American alt-country band

The Shivers were an American alternative country group. They were formed in 1989 in Austin, Texas by founding members Carey Kemper and Kelly Bell, and released two albums internationally on Restless Records (US) and Glitterhouse Records (Europe) in 1994 and 1996. Though originally from Austin, they were primarily based alternately out of Portland, Oregon and Minneapolis, Minnesota. The band applied for and was granted copyright status for the brand (™) The Shivers in 1994.

The Shivers were very favorably reviewed for their work in Rolling Stone in both the United States and in Europe. Their first record, The Shivers, was released in 1994 to widespread positive response both in the US and the UK, and their second record, The Buried Life (Restless 72915–2) was released in 1996, where it was praised by the alternative country movement both in the US and Europe. It was named to the Top-10 Best Albums of 1996 by Country Guitar magazine, and New Country, Mojo and Alternative Press also praised it. and others) Both albums were recorded by Tom Herbers at his Third Ear Studios in Minneapolis and at Dead Aunt Thelma's Studio in Portland.

==History==
The band was an early alt-country groundbreaker, touring widely and continuously in the US for several years, including the SXSW Music Conference three years running (1994–1996, the New Music Seminar (1995), the Northwest Independent Music Conference (1996) and NXNW (1997).

The founding members of the band were Carey Kemper (guitars, songwriter, vocals), Kelly Bell (bass, songwriter, vocals, acoustic guitar) and Barry Haney (drums), and this lineup produced the two above-mentioned records, as well as two earlier recordings, a self-released, self-titled cassette, and a 7" single "Almost Gone" b/w "Love Other Gone", both in 1992.

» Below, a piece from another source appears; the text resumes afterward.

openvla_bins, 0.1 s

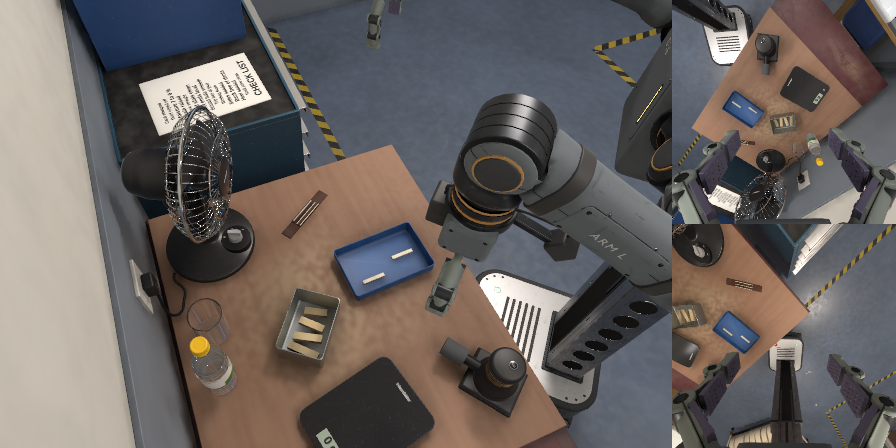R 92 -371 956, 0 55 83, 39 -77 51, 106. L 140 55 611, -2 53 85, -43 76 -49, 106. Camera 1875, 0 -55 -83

Founding member Kelly Bell received her bachelor's degree in Linguistics from UT Austin and is the Founder and CTO of Gotham City Drupal, a Drupal CMS development cooperative.

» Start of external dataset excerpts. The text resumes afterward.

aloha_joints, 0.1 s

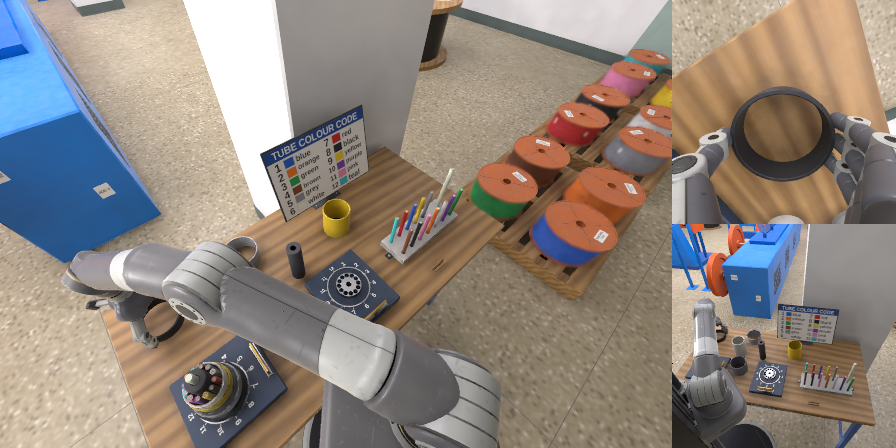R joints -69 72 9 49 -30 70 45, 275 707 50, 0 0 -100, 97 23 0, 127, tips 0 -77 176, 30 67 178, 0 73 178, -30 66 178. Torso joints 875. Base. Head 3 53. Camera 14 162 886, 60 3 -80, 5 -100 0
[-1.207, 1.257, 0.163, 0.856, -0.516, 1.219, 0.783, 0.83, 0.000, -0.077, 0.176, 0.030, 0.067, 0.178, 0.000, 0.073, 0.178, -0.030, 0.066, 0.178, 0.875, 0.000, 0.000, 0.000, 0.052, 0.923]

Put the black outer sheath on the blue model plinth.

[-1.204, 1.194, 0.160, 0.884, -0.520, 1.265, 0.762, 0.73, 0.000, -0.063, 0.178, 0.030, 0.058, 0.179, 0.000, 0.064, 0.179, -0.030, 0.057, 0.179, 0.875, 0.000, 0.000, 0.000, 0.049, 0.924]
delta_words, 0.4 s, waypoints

In early 1997, Restless Records dropped the band and The Shivers broke up shortly after playing the first NXNW Conference in October 1997, ending their career by releasing an independent CD titled "v3.5", recorded by Joash Gallagher in Portland.

==Discography==
===The Shivers ===
Recording Information about The Shivers CD (Restless UPC:018777277723 )

====Track listing====
1. Silver City Train
2. Rivers
3. Almost Gone
4. Never Leave Nevada
5. Love Other Gone
6. When I Fall
7. Good As Things Are
8. Things Change
9. Gentle
10. Red Cats
11. Heart Of Texas Blues
12. Dreamtime With A Wanted Man

====Details====
- Producer: The Shivers, Tom Herbers
- Distributor: Ryko Distribution
- Recording type: Studio
- Recording mode: Stereo
- SPAR Code: n/a

====Album notes====
The Shivers: Carey Kemper (vocals, guitar, violin), Kelly Bell (vocals, bass, acoustic guitar), Christopher Wolff (drums, percussion).
Additional personnel: Barry Haney, Diesel Tucker (drums).
Recordists: Tom Herbers (tracks 1-2, 4, 6-12); Jason Orris (tracks 3, 5).